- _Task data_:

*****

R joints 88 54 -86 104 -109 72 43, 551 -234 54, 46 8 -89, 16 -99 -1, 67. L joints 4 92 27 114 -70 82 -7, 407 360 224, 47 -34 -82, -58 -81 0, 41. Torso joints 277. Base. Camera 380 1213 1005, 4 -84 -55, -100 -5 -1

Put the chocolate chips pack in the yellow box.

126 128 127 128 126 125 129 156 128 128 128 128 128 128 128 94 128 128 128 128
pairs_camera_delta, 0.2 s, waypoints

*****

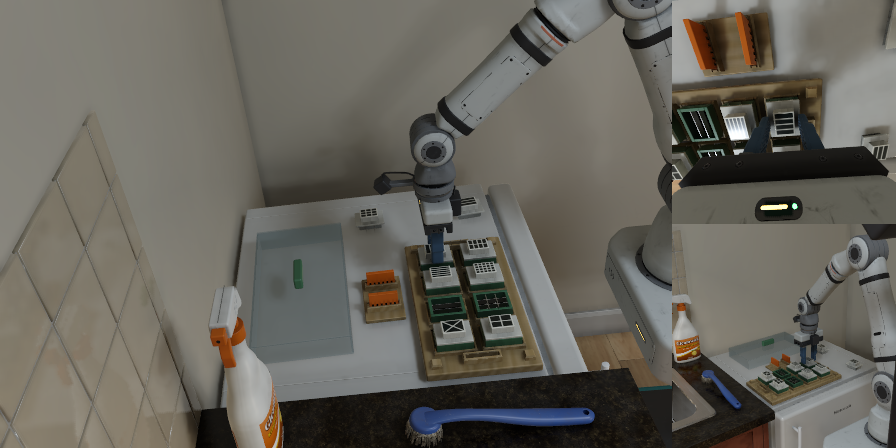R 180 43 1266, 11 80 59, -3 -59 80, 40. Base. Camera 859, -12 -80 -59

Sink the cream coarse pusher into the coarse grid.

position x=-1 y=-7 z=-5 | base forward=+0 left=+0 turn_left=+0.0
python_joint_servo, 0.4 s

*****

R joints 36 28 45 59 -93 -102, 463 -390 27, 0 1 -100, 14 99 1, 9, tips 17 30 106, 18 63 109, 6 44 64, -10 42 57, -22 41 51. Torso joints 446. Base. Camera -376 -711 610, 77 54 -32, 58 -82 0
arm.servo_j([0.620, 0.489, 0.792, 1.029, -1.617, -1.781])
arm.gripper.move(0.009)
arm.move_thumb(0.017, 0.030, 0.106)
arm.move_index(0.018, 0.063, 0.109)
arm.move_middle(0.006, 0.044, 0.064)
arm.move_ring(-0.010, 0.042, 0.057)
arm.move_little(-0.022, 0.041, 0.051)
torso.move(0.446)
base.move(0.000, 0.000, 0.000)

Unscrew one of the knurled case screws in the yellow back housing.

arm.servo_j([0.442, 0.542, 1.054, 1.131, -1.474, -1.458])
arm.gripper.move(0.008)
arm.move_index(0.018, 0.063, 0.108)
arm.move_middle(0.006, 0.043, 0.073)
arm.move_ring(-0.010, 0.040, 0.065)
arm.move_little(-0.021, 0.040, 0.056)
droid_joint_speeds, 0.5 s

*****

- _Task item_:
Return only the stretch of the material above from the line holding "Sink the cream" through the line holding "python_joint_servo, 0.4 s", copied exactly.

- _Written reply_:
Sink the cream coarse pusher into the coarse grid.

position x=-1 y=-7 z=-5 | base forward=+0 left=+0 turn_left=+0.0
python_joint_servo, 0.4 s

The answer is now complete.